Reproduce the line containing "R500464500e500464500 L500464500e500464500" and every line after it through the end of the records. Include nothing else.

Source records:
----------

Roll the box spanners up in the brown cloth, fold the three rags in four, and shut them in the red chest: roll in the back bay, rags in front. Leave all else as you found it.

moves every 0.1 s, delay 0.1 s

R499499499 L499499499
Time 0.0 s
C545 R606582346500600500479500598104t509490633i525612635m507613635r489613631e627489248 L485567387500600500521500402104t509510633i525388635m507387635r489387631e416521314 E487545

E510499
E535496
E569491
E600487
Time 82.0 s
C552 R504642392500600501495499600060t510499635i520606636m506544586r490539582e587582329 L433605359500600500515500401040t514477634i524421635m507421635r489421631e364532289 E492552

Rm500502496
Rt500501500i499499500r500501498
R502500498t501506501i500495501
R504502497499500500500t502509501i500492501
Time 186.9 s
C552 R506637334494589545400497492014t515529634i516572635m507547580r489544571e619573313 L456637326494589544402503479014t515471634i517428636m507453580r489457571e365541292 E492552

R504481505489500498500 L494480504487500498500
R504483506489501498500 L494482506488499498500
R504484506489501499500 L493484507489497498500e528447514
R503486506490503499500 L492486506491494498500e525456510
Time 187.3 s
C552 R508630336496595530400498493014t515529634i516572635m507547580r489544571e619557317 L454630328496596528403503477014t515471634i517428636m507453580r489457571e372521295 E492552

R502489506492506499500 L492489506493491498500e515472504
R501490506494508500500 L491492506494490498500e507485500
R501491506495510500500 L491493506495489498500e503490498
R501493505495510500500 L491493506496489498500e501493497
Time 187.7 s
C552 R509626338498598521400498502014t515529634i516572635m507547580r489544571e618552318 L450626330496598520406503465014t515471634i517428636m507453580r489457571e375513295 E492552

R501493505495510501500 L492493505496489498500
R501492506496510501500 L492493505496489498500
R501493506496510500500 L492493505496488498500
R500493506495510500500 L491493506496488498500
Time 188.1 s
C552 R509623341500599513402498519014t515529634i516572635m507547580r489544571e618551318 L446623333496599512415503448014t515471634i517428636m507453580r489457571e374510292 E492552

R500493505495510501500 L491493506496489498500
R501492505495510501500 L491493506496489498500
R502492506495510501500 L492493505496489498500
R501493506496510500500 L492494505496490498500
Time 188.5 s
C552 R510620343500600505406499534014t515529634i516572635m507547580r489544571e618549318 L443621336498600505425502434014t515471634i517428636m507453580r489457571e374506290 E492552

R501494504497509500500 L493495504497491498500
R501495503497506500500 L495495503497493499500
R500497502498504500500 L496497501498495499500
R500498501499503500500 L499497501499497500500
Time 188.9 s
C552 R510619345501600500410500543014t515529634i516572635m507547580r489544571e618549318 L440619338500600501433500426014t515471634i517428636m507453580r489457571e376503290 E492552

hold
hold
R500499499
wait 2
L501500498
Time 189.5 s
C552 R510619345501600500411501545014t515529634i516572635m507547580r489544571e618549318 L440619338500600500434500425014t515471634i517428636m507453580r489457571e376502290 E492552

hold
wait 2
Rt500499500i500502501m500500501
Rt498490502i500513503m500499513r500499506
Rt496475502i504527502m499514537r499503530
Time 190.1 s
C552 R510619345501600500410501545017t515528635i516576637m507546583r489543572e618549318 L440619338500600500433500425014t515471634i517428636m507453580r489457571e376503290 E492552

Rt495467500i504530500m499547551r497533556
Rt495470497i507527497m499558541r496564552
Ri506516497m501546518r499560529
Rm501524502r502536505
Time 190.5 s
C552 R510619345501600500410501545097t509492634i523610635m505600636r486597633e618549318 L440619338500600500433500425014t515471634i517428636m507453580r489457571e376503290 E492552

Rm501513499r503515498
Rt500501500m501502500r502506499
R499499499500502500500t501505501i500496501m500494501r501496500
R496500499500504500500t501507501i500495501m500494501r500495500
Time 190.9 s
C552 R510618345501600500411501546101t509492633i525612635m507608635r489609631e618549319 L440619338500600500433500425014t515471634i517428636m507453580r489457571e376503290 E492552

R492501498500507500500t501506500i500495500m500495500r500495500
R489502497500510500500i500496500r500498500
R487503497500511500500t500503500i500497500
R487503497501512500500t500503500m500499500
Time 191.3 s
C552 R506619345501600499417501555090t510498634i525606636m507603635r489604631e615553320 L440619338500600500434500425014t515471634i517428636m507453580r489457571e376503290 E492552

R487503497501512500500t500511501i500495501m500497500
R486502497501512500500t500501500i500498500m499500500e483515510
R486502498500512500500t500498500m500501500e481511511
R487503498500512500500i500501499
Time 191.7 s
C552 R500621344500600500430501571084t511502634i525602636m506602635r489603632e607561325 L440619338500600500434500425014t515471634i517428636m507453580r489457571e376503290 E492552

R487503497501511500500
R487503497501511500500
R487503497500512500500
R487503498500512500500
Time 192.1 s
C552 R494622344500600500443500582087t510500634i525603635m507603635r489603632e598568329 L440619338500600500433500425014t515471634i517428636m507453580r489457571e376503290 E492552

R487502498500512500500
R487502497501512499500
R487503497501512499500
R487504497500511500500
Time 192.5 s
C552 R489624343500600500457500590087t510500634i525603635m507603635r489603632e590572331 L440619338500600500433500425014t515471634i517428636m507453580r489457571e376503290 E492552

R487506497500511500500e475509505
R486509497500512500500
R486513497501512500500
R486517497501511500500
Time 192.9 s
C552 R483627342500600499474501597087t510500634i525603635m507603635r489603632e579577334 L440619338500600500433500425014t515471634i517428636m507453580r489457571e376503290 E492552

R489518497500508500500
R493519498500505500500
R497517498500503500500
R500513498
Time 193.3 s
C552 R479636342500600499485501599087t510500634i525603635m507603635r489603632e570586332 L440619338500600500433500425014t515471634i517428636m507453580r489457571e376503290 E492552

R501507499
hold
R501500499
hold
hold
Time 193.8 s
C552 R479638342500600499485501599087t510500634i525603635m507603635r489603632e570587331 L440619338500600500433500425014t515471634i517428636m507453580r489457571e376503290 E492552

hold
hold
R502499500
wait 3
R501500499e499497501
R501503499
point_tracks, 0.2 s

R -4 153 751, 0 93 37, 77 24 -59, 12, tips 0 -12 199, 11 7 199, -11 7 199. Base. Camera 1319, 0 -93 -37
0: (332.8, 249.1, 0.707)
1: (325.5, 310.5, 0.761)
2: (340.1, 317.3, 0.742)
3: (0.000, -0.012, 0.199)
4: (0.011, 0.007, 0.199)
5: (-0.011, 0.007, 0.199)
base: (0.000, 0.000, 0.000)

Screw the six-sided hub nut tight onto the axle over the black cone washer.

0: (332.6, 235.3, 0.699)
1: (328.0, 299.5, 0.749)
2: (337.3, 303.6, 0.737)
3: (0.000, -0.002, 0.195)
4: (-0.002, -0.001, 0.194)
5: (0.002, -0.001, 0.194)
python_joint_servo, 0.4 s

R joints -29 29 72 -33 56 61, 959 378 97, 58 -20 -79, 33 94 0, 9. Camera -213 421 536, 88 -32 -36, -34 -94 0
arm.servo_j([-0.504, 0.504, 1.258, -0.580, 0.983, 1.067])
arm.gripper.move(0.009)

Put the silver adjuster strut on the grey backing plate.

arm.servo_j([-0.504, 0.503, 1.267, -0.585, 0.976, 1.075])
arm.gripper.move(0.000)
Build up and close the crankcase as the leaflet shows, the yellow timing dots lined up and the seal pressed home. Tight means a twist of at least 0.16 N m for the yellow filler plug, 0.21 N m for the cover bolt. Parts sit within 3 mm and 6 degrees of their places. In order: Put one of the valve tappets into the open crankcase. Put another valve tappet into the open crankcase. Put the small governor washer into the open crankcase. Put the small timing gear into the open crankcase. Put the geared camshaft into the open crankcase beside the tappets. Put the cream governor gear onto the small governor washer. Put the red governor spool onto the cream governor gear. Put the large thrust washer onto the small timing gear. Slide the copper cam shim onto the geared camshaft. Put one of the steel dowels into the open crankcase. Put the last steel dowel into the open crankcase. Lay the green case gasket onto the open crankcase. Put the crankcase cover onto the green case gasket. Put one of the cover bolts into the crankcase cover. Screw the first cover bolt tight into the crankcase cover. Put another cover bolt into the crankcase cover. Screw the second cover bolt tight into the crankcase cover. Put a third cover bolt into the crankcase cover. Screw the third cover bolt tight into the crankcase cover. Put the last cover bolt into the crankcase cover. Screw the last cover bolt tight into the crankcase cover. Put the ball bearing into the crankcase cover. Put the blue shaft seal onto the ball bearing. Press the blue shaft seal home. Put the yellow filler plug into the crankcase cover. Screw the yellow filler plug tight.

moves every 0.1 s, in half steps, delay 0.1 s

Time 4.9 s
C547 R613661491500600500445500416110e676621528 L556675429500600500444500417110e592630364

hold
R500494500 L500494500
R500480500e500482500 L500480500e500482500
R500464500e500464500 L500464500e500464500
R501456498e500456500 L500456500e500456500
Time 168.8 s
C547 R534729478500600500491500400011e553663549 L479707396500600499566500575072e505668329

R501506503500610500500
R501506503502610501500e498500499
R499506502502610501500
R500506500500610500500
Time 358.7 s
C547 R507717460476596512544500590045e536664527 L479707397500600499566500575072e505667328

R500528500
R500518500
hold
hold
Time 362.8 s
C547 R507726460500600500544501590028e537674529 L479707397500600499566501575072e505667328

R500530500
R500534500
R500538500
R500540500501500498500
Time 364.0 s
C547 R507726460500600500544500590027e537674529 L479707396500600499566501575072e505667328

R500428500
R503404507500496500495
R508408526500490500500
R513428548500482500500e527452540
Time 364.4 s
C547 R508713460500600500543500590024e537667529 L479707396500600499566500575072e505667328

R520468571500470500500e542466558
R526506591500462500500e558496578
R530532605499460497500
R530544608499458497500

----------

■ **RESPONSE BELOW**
R500464500e500464500 L500464500e500464500
R501456498e500456500 L500456500e500456500
Time 168.8 s
C547 R534729478500600500491500400011e553663549 L479707396500600499566500575072e505668329

R501506503500610500500
R501506503502610501500e498500499
R499506502502610501500
R500506500500610500500
Time 358.7 s
C547 R507717460476596512544500590045e536664527 L479707397500600499566500575072e505667328

R500528500
R500518500
hold
hold
Time 362.8 s
C547 R507726460500600500544501590028e537674529 L479707397500600499566501575072e505667328

R500530500
R500534500
R500538500
R500540500501500498500
Time 364.0 s
C547 R507726460500600500544500590027e537674529 L479707396500600499566501575072e505667328

R500428500
R503404507500496500495
R508408526500490500500
R513428548500482500500e527452540
Time 364.4 s
C547 R508713460500600500543500590024e537667529 L479707396500600499566500575072e505667328

R520468571500470500500e542466558
R526506591500462500500e558496578
R530532605499460497500
R530544608499458497500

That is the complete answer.